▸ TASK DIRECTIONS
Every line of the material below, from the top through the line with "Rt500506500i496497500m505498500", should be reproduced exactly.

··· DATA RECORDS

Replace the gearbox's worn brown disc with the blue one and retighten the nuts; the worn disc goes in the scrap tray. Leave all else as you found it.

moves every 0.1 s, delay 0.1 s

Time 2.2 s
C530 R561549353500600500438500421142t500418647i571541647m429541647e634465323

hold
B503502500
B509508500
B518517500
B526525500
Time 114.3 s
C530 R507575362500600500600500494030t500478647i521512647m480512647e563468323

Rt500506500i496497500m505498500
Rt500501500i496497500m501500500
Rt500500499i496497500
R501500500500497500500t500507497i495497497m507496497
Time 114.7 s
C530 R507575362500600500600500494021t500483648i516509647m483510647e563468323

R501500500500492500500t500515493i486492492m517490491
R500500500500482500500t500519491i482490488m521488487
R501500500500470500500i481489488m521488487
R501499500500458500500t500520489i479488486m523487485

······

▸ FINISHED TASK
Replace the gearbox's worn brown disc with the blue one and retighten the nuts; the worn disc goes in the scrap tray. Leave all else as you found it.

moves every 0.1 s, delay 0.1 s

Time 2.2 s
C530 R561549353500600500438500421142t500418647i571541647m429541647e634465323

hold
B503502500
B509508500
B518517500
B526525500
Time 114.3 s
C530 R507575362500600500600500494030t500478647i521512647m480512647e563468323

Rt500506500i496497500m505498500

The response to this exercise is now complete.